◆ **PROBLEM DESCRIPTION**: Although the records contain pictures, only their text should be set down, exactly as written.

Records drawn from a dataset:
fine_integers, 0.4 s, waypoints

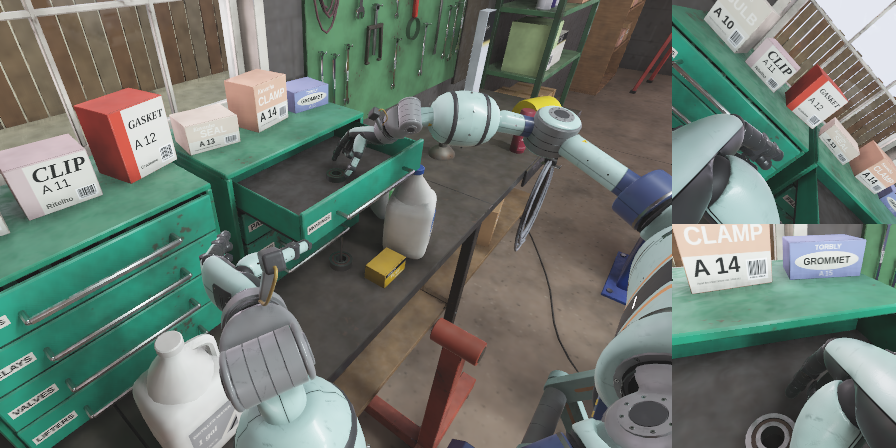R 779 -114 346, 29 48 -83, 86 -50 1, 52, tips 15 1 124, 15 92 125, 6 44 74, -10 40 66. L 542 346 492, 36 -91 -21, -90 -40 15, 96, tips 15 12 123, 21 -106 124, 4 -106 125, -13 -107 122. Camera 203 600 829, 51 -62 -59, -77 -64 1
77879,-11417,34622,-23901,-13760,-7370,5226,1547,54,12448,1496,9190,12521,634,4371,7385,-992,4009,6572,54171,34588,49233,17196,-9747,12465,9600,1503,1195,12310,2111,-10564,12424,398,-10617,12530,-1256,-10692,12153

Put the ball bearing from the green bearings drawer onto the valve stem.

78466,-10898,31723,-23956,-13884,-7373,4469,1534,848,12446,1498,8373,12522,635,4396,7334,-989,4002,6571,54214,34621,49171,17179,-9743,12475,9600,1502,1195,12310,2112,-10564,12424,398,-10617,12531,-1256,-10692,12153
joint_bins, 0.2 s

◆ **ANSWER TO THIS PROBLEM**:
fine_integers, 0.4 s, waypoints

R 779 -114 346, 29 48 -83, 86 -50 1, 52, tips 15 1 124, 15 92 125, 6 44 74, -10 40 66. L 542 346 492, 36 -91 -21, -90 -40 15, 96, tips 15 12 123, 21 -106 124, 4 -106 125, -13 -107 122. Camera 203 600 829, 51 -62 -59, -77 -64 1
77879,-11417,34622,-23901,-13760,-7370,5226,1547,54,12448,1496,9190,12521,634,4371,7385,-992,4009,6572,54171,34588,49233,17196,-9747,12465,9600,1503,1195,12310,2111,-10564,12424,398,-10617,12530,-1256,-10692,12153

Put the ball bearing from the green bearings drawer onto the valve stem.

78466,-10898,31723,-23956,-13884,-7373,4469,1534,848,12446,1498,8373,12522,635,4396,7334,-989,4002,6571,54214,34621,49171,17179,-9743,12475,9600,1502,1195,12310,2112,-10564,12424,398,-10617,12531,-1256,-10692,12153
joint_bins, 0.2 s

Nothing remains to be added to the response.